You satisfy all the basic conditions and the significant individual test, accordingly, you satisfy all the necessary conditions to be eligible to apply the retirement exemption.

The individual holds and will continue to hold, a 100% interest in the entity. They will therefore have a qualifying small business participation percentage (SBPP) and will be a significant individual just before the CGT event. They will be a CGT Concession Stakeholder at the time of the CGT Event.

You will be entitled to access the small business retirement exemption. The individual will be over 55 years of age at the time a qualifying payment is made, there will be no requirement for the payment (which must be made within the prescribed time limits) to be directed into a complying superannuation fund.

Can the Small Business Rollover at Subdivision 152-E of the ITAA 1997 apply?

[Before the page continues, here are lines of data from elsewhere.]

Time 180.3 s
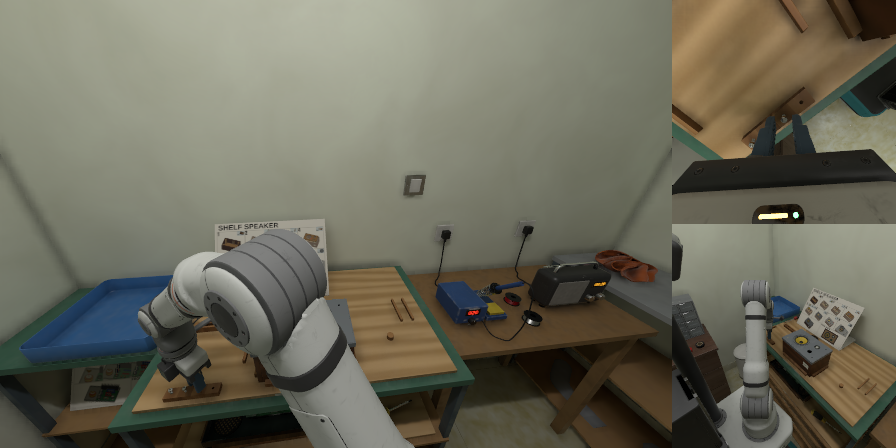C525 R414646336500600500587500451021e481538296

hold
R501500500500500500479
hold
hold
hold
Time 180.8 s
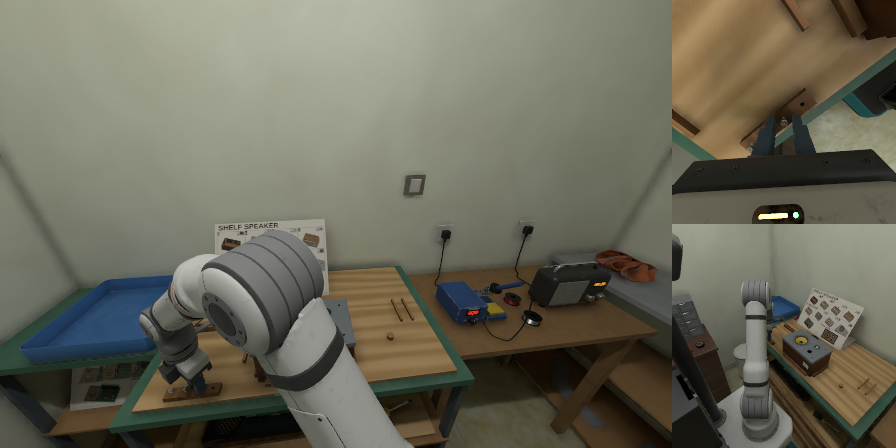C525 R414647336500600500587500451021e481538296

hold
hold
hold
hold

To qualify for the small business rollover, you need to satisfy the basic conditions that apply to all CGT small business concessions. To be eligible for the roll-over relief the following conditions must be met:

The taxpayer disposing the asset and acquiring a replacement asset must be a small business entity or own shares in a small business entity. (Section 152-15 of the ITAA 1997) A small business entity is one with a net asset value of $6M or less. (Section 152-15 of the ITAA 1997).

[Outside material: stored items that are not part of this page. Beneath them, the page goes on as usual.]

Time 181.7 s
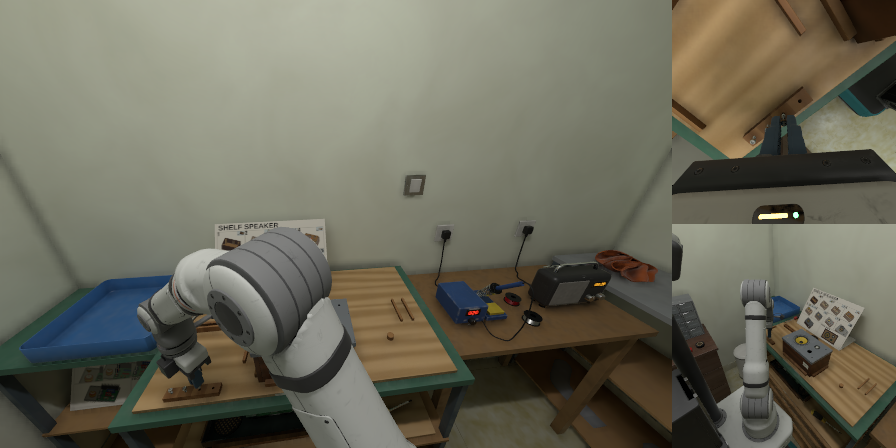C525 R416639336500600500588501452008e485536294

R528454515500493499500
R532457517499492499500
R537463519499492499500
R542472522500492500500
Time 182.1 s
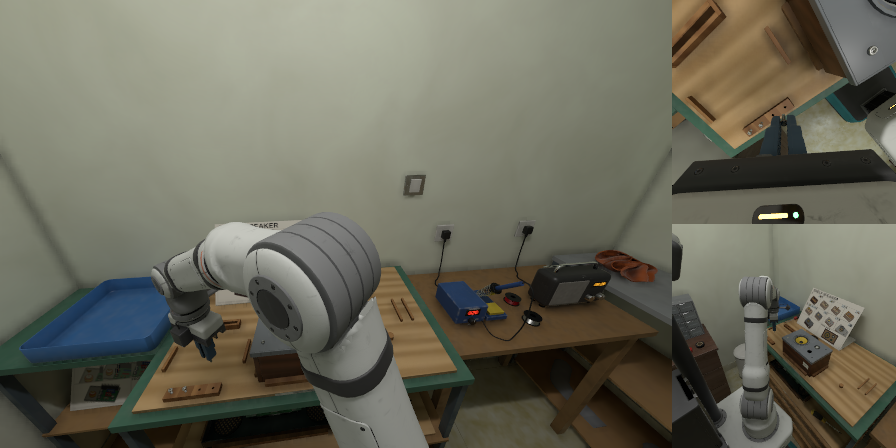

The asset disposed of must be an active asset. (Section 152-35 of the ITAA 1997) An active asset is an asset owned directly by you that is used or held ready for use in the course of carrying on a business. (Section 152-40 of the ITAA 1997). A share held in a resident company is an active asset if at least 80% of the company's assets are being used in the carrying on of a business. [Section 152-40(3)].

An active asset can also be property that is temporarily used to derive rental income prior to being used for the purpose of carrying on a business. [Section 152-40(4) of the ITAA 1997].

The asset acquired (the replacement asset) must also be an active asset passing the same tests referred to above. (Sections 152-35 & 152-40 of the ITAA 1997).

The replacement asset must be acquired within the replacement asset period, starting one year before, and ending two years after the last CGT event in the income year for which you obtain the rollover. (Section 104-185 of the ITAA 1997).

You may choose to apply the small business rollover to as much of the capital gain as you decide, as you have met all the necessary requirements.

Is the Surrender of Lease for Consideration a GST Taxable Supply?

In accordance with subsection 7-1(1) of the GST Act, GST is payable on taxable supplies.

Under section 9-5 of the GST Act, an entity makes a taxable supply if:

    • it makes a supply for consideration;

    • the supply is made in the course or furtherance of an enterprise that it carries on;

    • the supply is connected with Australia; and

    • the entity is registered, or required to be registered for GST.

The entity is making a taxable supply when it surrenders its rights to lease commercial premises from the lessor.

Consideration is defined in subsection 9-15(1) of the GST Act to include any payment, act or forbearance in connection with, in response to or for the inducement of a supply of anything. The entity is receiving a lump sum payment to vacate the premises.

You are registered for GST purposes. The surrender of the lease by you is neither a GST-free nor an input taxed supply, it is therefore taxable in nature and will be subject to GST at 10%.